Chapter 02: Using a ported library — assembling kernel programs

library(opencltools)

Introduction

OpenCL kernels are not self‑contained: any kernel that calls statistical math functions (e.g. dgamma, pnorm5, dbinom_raw) depends on OpenCL‑C ports of those functions to be compiled and loaded alongside it. opencltools provides the tools to manage those dependencies — loading, sorting, and assembling library shards into a single program string — without the calling package needing to know the internal structure of the library it is using.

This chapter uses nmathopencl as the concrete worked example. nmathopencl ships an OpenCL‑C port of R’s Mathlib (nmath) as a directory of annotated .cl shards. The same opencltools functions work with any library that follows the same annotation convention.

For OpenCL setup and device verification, see Chapter 01.


1. Anatomy of a ported library

nmathopencl organizes its OpenCL-C source into a top-level configuration file and seven subdirectories under inst/cl/. The layout mirrors how R itself layers its headers and runtime — each directory provides exactly what the directories after it need:

Load order Directory / file Contents
1 OPENCL.cl Global OpenCL configuration: cl_khr_fp64 / cl_khr_printf extensions, IEEE constants (ML_NAN, ML_POSINF), feature‑detection macros for expm1/log1p
2 libR_shims/ Host‑runtime compatibility shims: R_pow, R_pow_di, R_CheckStack — the bottom‑most primitive operations that everything above depends on
3 R_ext_types/ Type definitions: Rboolean, FALSE/TRUE, and related type aliases (mirrors R’s Boolean.h etc.)
4 R_shims/ R configuration and define shims: Rconfig.cl, Rdefines.cl, Rinternals.cl
5 R_ext_runtime/ Memory, error, and I/O interface shims: error, warning, Rf_error, Rf_warning — mirrors R’s Error.h, Memory.h, etc.
6 R_ext_internals/ Internal R extension definitions (less commonly needed by nmath directly)
7 System/ System‑level integer type definitions: int64_t, uint64_t, etc. (replaces <stdint.h>)
8 nmath/ The ported Mathlib sources (~137 .cl shards including Rmath.cl, nmath.cl, dpq.cl, refactored.cl, and all distribution function files)

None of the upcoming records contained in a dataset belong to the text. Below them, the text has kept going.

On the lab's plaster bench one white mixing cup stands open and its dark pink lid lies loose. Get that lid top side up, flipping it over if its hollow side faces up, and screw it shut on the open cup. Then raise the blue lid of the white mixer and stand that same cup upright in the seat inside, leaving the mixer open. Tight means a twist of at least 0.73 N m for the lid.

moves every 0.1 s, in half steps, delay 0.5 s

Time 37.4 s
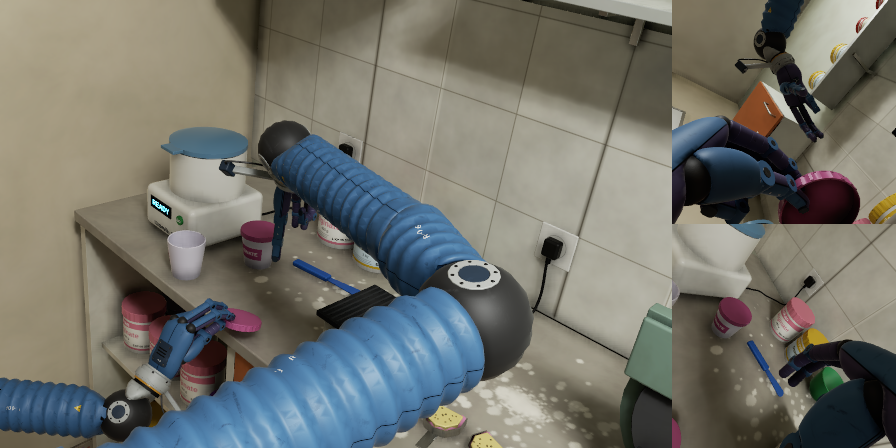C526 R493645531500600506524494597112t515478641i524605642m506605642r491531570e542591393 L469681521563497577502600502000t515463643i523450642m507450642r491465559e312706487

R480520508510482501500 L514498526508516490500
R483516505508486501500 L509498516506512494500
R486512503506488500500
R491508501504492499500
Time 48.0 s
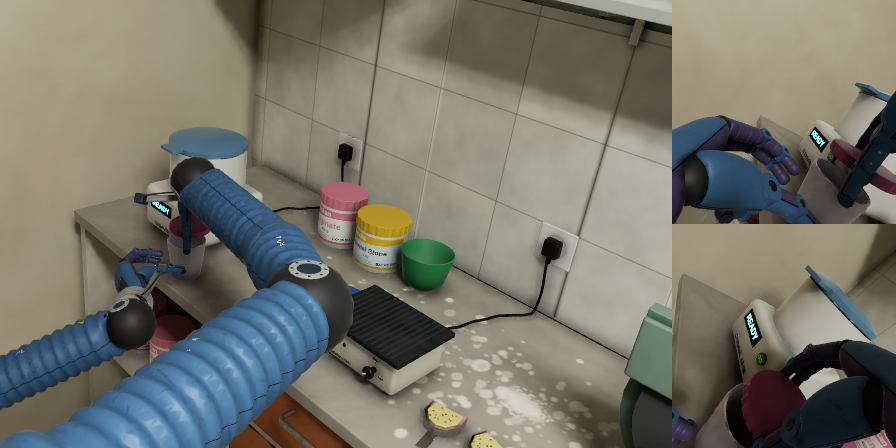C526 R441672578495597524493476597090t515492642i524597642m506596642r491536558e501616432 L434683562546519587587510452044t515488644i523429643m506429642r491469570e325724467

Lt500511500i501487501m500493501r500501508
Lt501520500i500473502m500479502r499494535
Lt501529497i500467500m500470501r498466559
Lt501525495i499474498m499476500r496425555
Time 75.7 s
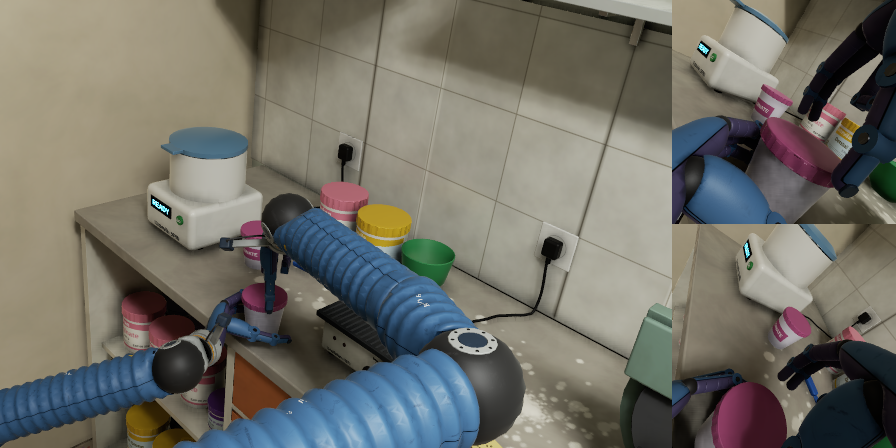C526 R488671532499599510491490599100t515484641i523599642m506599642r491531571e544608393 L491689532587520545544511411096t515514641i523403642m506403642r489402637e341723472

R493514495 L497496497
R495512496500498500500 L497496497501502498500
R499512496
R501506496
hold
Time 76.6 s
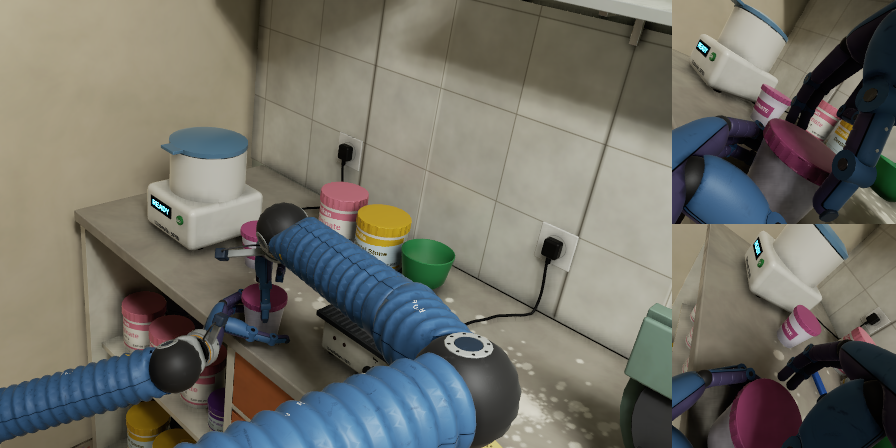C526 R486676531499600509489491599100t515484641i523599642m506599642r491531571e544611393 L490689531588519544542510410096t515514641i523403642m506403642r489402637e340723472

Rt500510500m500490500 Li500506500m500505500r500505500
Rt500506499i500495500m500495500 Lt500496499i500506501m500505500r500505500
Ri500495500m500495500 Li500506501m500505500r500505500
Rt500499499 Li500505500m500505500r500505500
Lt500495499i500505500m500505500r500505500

The ordering is not arbitrary — it matches the header include chain that R’s nmath.h follows. Each layer provides symbols the next layer assumes are already defined. load_kernel_library performs a topological sort within each subdirectory; the subdirectories themselves must be loaded in the order above.

Each .cl shard carries annotation comments that opencltools reads to determine within-directory dependency order.

1.1 Shard annotations

Every library shard declares what it provides and what it depends on:

// @source_type:  c
// @source_origin: dgamma.c
// @provides:    dgamma
// @depends:     dpois, nmath, dpq
// @all_depends: dpq, Rmath, nmath, stirlerr, ...   (auto-generated)
// @load_order:  99                                  (auto-generated)

2. The nmath module

The nmath/ subdirectory of nmathopencl contains ~137 ported .cl shards. It includes the anchor files Rmath.cl (all distribution function declarations and mathematical constants), nmath.cl (the core Mathlib header macros), dpq.cl (R‑style density/CDF macros for give_log/lower_tail logic), and refactored.cl (forward declarations needed to break circular dependencies in the OpenCL single-pass compilation model), plus the individual distribution function files.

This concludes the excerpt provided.